For historical reasons (and brevity), however, C++ programmers use overloaded operators for the getData() and next() operations:

Given a container c and “positions” it and it0 somewhere within c:

access the data at that position	`*it`, `it->`
move `it` to the next position within `c`	`++it` or `it++`
compare two position values `it` and `it0`	`it == it0`, `it != it0`
get the beginning and ending positions in a container	`c.begin()`, `c.end()`
copy a position	`it0 = it`

We call position ADTs that conform to this patter iterators (because they let us iterate over a collection of data).

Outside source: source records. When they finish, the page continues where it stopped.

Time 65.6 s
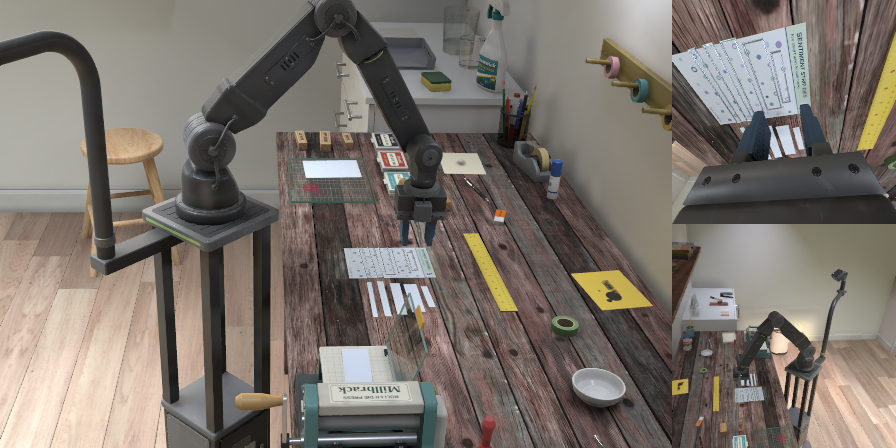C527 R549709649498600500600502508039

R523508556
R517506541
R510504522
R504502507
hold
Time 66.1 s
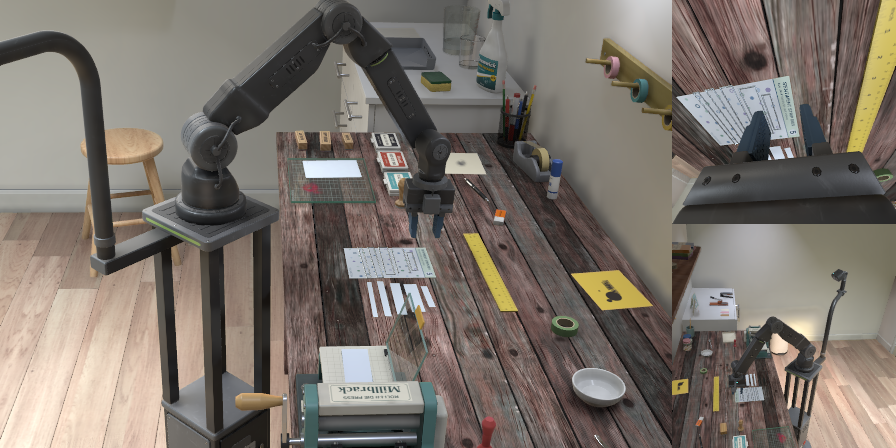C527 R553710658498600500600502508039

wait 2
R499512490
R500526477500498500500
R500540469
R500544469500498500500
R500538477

For example, we might define an iterator for authors in a book as:

authorPosition1.h


class AuthorPosition {
public:
   AuthorPosition();

   // get data at this position
   Author operator*() const;

   // get a data/function member at this position
   Author* operator->() const;

   // move forward to the position just after this one
   AuthorPosition operator++();

   // Is this the same position as pos?
   bool operator== (const AuthorPosition& pos) const;
   bool operator!= (const AuthorPosition& pos) const;

};

so that code to access authors would then look like this:

void listAllAuthors(Book& b)
{
   for (AuthorPosition p = b.begin(); p != b.end(); 
        ++p)
     cout << "author: " << *p << endl;
}

Range-Based For Loops

In later years, C++ embraced the idea that iterators would be a pervasive part of typical programming style. New short-hand versions of for loops were introduced specifically to work with classes that provide iterators via the conventional interfaces.